Most damaging for Clinton perhaps were the emails that revealed tensions within the Democratic Party’s ranks. From Clinton advisors nervously comparing their candidate to Jeb Bush, to sounding “pro-Keystone,” to former Democratic National Committee Chairwoman Debbie Wasserman Schultz’s resignation, to the imbroglio involving her successor Donna Brazile providing debate questions to Clinton ahead of a televised engagement, the scandals demonstrated how estranged the party’s leadership had become from its base. Despite Clinton’s polling advantages over her opponent, she failed to generate insurmountable turnout among low-propensity liberal voters outside coastal and urban enclaves just as John Kerry and Al Gore had failed before her.

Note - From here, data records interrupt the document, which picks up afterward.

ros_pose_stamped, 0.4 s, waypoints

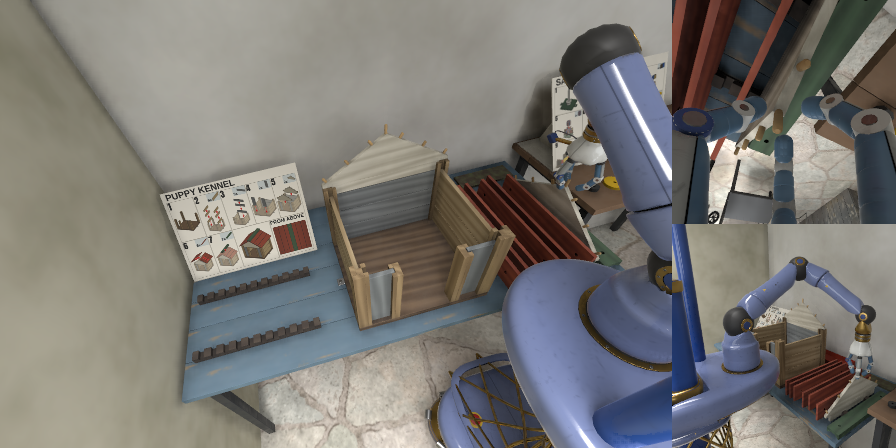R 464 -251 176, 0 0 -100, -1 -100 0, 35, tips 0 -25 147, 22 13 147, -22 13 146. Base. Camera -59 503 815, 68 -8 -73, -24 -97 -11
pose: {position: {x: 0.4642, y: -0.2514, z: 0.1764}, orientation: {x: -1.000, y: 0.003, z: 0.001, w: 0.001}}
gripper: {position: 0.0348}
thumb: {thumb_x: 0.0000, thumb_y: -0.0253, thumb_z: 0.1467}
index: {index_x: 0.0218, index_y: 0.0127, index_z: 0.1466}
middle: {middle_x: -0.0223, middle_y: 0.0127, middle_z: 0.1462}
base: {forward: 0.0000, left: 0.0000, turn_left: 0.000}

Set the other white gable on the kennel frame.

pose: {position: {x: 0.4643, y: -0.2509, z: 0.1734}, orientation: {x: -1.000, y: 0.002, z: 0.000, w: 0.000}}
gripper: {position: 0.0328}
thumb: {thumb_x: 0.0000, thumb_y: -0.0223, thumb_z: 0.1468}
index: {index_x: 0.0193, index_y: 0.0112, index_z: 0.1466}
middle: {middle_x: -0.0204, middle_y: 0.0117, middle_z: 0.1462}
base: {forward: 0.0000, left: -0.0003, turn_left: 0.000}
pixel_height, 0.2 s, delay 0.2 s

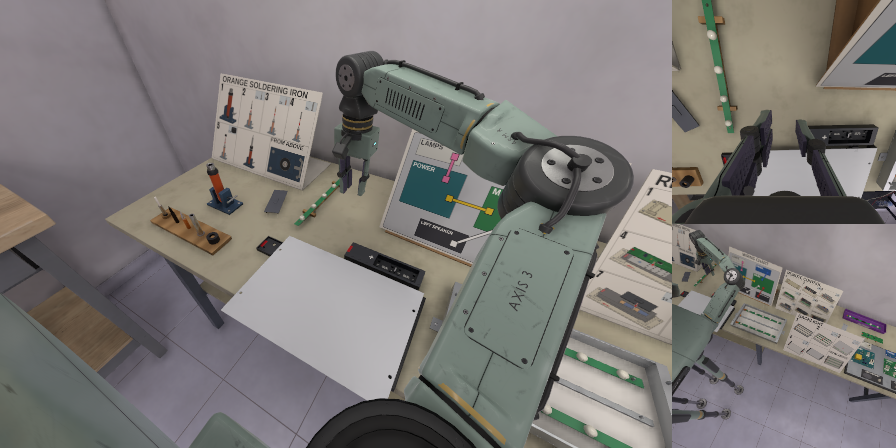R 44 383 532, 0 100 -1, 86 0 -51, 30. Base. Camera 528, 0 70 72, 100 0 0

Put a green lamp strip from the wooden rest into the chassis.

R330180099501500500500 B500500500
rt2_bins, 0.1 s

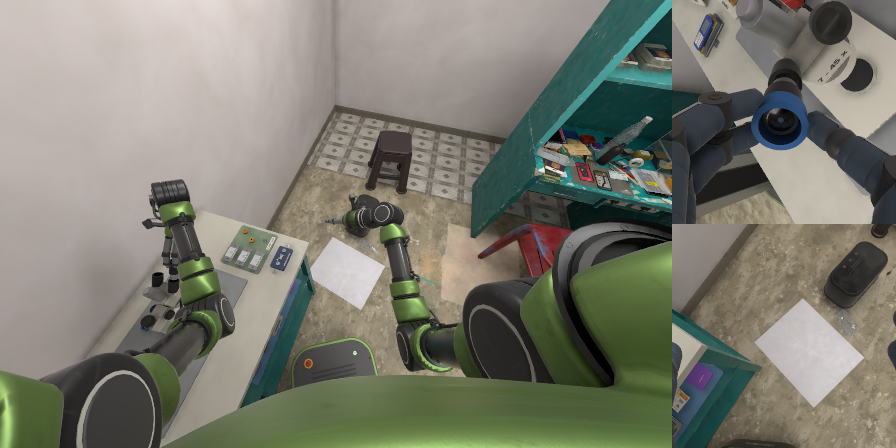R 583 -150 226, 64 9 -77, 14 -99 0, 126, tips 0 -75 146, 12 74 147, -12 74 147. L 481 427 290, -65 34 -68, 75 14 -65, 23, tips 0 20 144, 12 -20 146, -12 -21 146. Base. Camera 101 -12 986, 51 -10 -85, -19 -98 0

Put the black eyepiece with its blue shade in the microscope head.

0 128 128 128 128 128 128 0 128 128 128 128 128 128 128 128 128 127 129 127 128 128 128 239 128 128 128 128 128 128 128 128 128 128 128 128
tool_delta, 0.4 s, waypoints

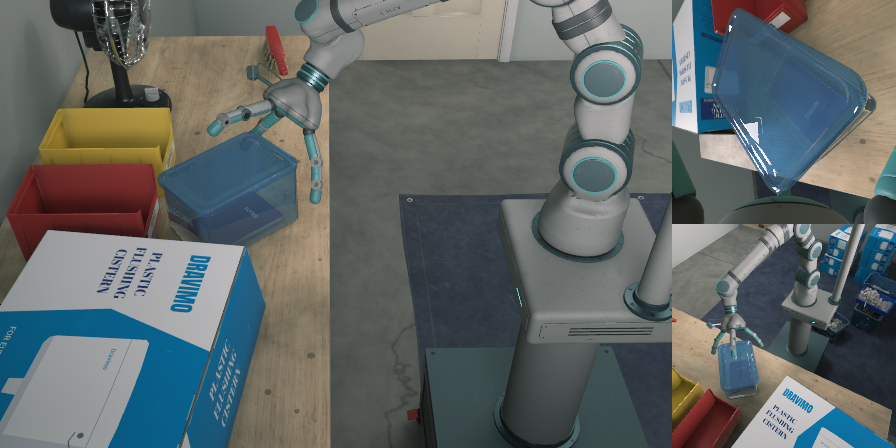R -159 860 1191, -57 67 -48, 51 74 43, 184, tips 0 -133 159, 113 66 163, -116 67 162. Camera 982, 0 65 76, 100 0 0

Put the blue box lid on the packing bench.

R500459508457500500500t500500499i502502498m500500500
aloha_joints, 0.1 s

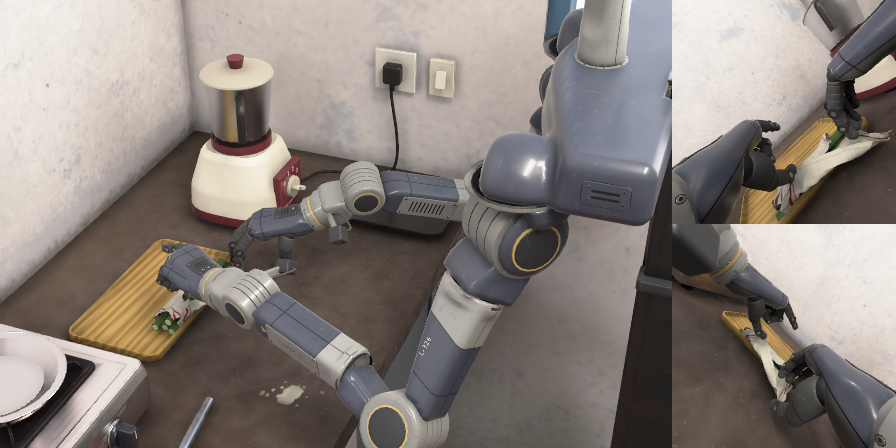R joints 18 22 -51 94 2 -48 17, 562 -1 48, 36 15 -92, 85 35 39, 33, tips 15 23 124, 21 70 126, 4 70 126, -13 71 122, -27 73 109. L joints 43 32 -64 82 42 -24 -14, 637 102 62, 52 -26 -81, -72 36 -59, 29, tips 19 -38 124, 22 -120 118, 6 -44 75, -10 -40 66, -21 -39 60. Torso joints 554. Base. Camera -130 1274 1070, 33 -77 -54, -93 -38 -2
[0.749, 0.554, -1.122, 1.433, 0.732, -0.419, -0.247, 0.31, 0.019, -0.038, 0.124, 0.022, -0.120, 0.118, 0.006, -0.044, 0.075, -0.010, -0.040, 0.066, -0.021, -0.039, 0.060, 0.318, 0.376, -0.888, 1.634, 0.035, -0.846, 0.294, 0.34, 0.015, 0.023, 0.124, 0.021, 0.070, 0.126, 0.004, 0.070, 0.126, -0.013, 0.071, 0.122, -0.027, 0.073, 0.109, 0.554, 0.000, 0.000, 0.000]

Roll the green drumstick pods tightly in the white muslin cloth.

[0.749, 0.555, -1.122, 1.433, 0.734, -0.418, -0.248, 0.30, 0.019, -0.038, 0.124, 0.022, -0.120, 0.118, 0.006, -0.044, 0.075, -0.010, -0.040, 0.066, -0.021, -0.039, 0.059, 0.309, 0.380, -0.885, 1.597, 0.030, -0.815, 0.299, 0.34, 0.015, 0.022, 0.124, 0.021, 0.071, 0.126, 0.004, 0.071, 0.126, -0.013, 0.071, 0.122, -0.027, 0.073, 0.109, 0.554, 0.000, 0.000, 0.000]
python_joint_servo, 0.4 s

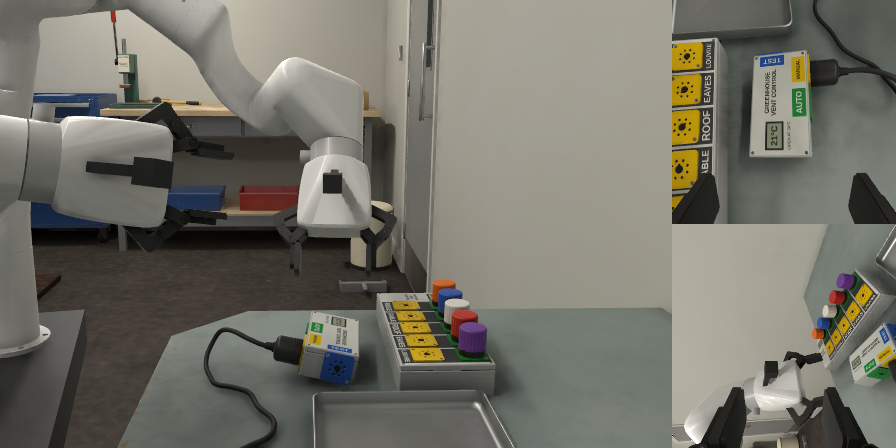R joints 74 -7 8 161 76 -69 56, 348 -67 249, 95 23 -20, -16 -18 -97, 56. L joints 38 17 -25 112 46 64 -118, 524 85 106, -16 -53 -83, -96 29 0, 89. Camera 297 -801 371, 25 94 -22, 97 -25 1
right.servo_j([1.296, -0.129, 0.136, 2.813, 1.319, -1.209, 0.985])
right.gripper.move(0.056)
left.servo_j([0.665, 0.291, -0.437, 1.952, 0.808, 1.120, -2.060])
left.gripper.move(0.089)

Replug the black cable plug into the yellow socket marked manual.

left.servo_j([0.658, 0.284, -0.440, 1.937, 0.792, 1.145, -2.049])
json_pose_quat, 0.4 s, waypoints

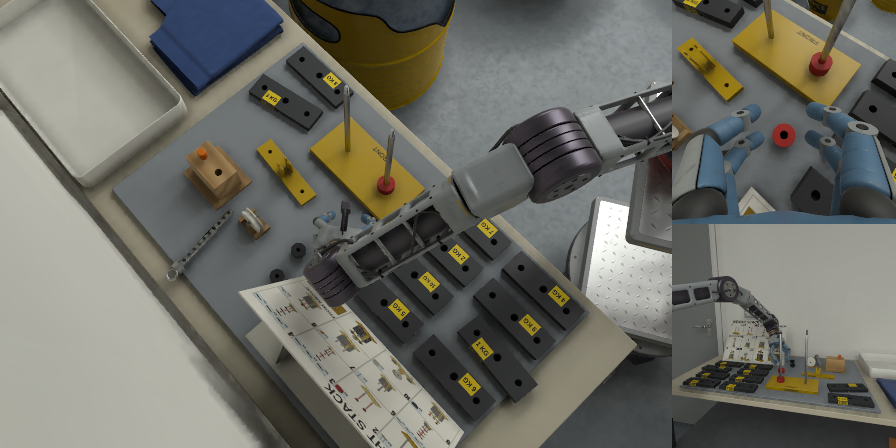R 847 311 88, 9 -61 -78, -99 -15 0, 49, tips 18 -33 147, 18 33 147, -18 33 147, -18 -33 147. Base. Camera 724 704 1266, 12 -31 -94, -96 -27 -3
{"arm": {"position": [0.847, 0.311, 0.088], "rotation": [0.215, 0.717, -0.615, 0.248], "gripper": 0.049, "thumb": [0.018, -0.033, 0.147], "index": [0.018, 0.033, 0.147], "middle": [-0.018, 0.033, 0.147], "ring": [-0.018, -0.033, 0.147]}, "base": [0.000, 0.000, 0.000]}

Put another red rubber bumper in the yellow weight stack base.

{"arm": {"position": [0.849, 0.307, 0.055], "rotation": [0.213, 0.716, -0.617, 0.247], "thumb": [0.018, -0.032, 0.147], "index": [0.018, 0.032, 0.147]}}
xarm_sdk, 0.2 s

The internal divisions and lack of enthusiasm for Clinton among unlikely Democratic voters existed well before those emails were uncovered. The emails simply served to confirm a fact that those tensions already existed. As Shafer noted, this is all news and journalists have a professional obligation to cover it as such.
Nothing justifies the attack on the DNC and Clinton’s campaign chairman, John Podesta. The infiltration of those accounts was a crime. Yet the hack of Macron has revealed the extent to which the Democratic Party is committed to the notion everything is responsible for Clinton’s loss but Clinton. Yesterday, it was Jim Comey. The day before, we had American misogyny to blame. Of course, the unquantifiable impact that Russian meddling and the release of Clinton’s emails had on voters bears some blame. And media reporting on all of this threads the devious narrative together into a whole.
The simpler explanation is, as ever, more likely: Hillary Clinton was an irreparably damaged candidate leading a party at war with itself. No media blackout period would have saved the Democratic Party from reconciling that conflict eventually.